Nelle marmellate Zuegg è leader di mercato in Italia insieme alla Rigoni di Asiago. All’estero insegue due player-colosso come la Bonne Maman del gruppo francese Andros e la Schwartau del gruppo svizzero Hero. Nei succhi i competitor di Skipper sono Parmalat, Tropicana (Pepsi) e Innocent (CocaCola).

“Sappiamo tutto sulla frutta, ma altre cose no", ha detto al Corriere Economia Oswald Zuegg, esponente della quarta generazione, presidente e amministratore delegato del gruppo, fautore del processo di internazionalizzazione.
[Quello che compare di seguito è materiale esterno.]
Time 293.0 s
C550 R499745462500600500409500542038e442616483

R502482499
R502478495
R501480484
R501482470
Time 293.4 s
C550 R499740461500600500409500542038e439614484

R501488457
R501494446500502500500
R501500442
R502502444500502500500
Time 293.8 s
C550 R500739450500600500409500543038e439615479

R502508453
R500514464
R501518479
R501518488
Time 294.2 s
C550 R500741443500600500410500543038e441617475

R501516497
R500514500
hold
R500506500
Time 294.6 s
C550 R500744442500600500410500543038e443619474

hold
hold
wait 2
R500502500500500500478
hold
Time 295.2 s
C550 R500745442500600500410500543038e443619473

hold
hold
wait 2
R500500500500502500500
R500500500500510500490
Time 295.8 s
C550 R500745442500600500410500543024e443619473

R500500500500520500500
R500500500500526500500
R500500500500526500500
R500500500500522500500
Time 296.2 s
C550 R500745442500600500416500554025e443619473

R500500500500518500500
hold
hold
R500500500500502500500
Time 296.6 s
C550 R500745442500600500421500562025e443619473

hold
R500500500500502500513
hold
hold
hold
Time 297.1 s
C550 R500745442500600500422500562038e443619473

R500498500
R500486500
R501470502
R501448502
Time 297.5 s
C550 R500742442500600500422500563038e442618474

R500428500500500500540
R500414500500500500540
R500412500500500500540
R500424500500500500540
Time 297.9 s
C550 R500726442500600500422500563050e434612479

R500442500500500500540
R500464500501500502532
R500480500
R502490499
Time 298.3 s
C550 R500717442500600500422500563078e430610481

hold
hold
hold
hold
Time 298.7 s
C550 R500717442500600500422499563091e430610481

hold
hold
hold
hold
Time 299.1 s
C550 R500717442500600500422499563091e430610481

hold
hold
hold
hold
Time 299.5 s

Dopo aver aperto quattro anni fa uno stabilimento in Russia con un investimento di 35 milioni, il nuovo obiettivo è comperare uno stabilimento negli States: “Siamo già sugli scaffali di Wal-Mart, ma le confetture non si possono esportare bisogna farle sul posto”, aggiunge l’amministratore delegato.

E dopo gli Usa e la Russia l’espansione potrebbe proseguire in Africa, poi in Asia: “Nel 2020 potremo arrivare a triplicare il fatturato con 2 mila persone assunte”, lo Zuegg pensiero. “Investiamo per crescere dove altri se ne vanno e dove abbiamo opportunità di fare bene».

In questo "fare bene”, sottolinea il Corriere Economia, rientra il controllo di tutta la filiera della frutta, l’integrazione "forzata" verso il basso. "La frutta che lavoriamo e confezioniamo viene coltivata in campi di nostra proprietà (eccetto gli ananas) ed entra negli stabilimenti poche ore dopo la raccolta. Il 60% delle nostre marmellate è costituito dalla materia prima, nei semilavorati invece la percentuale è dell’80%".

Zuegg è un family business e rimarrà tale: non sono previsti soci terzi né la quotazione. Alla fine degli anni Novanta Oswald liquidò il cugino Helmut Zuegg, che era amministratore delegato e azionista di minoranza. Nessun volo pindarico sul piano finanziario: "Non andiamo in Borsa perché se dovessimo remunerare il capitale saremo in difficoltà. L’azienda si autofinanzia, deve investire oggi per esserci tra 20 anni».